Why Do We Use a Diamond Ring? Tracing the History of Today’s Marriage Proposal
According to recent statistics, about 80% of American brides get diamond engagement rings, and between 80% and 90% of them prefer a diamond-set ring over every other gemstone. The time-honored tradition of proposing with a diamond ring seems to have been with us forever, but when did it really begin? And how was the tradition kept over the years?
According to a recent Reader’s Digest piece on the subject, proposing with an engagement ring dates back to the ancient Egyptians. They believed circles were symbols of eternity, and couples exchanged rings made out of braided reeds, wearing them on the left hand ring finger. There’s even a charming little explanation for that, as well: the left hand ring finger apparently had a vein “that ran directly to the heart, later named Vena amoris”.

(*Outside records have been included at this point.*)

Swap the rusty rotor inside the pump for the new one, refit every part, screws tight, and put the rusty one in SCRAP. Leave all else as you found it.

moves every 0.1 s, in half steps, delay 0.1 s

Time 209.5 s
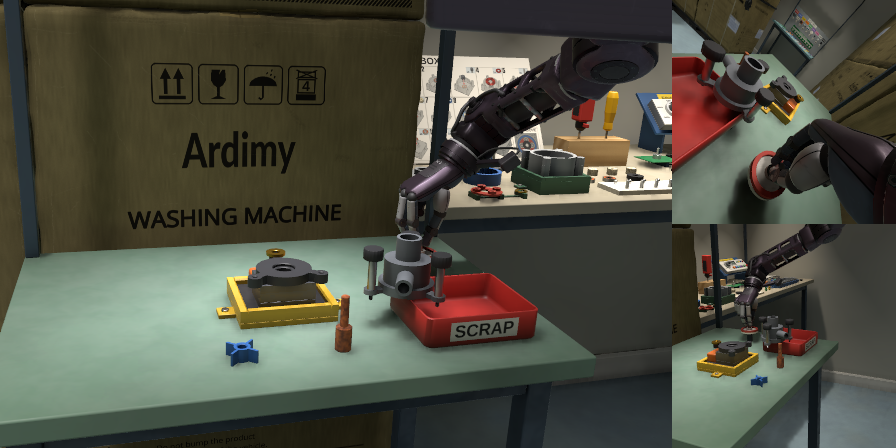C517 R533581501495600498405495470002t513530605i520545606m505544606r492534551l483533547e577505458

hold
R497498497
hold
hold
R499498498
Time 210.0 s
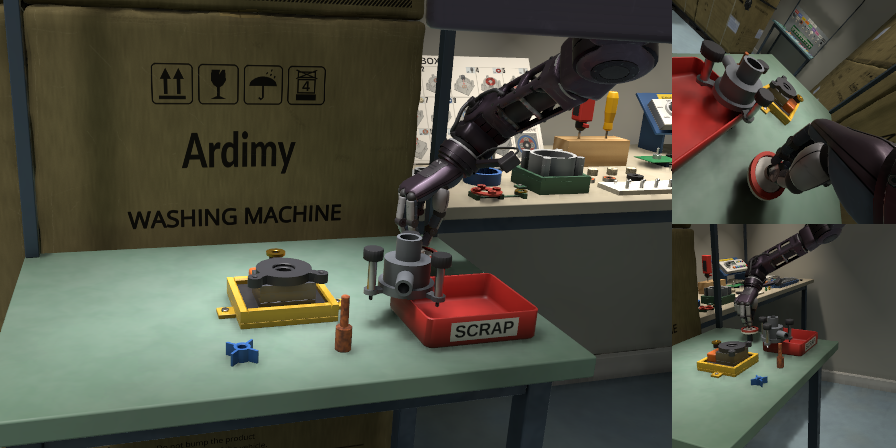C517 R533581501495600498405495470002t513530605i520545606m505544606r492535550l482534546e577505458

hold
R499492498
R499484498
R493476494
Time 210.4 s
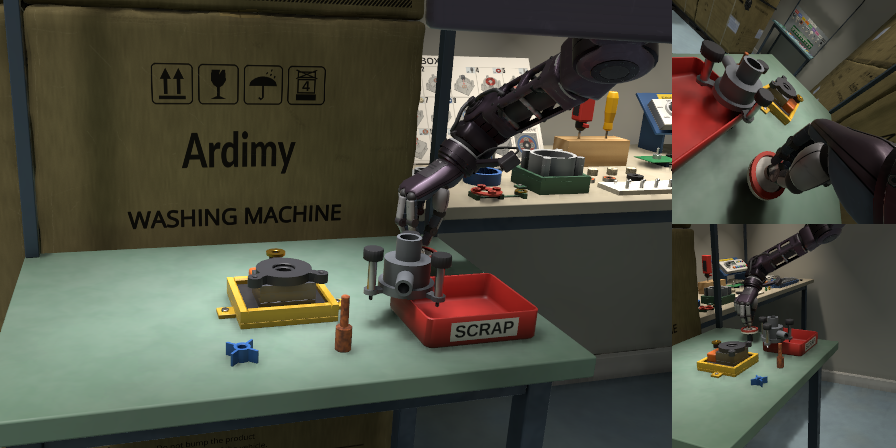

Centuries later, the ancient Romans gave another boost to the tradition. Around the 2nd century B.C., Roman men gave their beloved betrothal rings – instead of just giving money or a valuable object. This, however, was more a symbol of ownership than romantic love: once the brides were at home, they exchanged their gold ring with an iron ring, signifying the bride’s binding legal agreement to her husband.
Diamonds in engagement rings are a whole other story, and much more recent. One of the first documented uses of diamond engagement ring occurred in 1477, when the Archduke Maximilian of Austria proposed to Mary of Burgundy with a ring set with thin, flat pieces of diamonds in the shape of an “M”. The Austrian started the trend which gained ground among the nobility of Europe, who gradually introduced more and more precious gems into their jewelry.
The biggest and most recent boost to the diamond engagement ring was given for purely commercial reasons. Trying to market their diamonds to the everyman and everywoman in the US, giant mining company De Beers launched an ad campaign during the Great Depression under the slogan “A diamond is forever”. The rest is history: By the early 1940s, engagement rings become the leading line of jewelry in most department stores.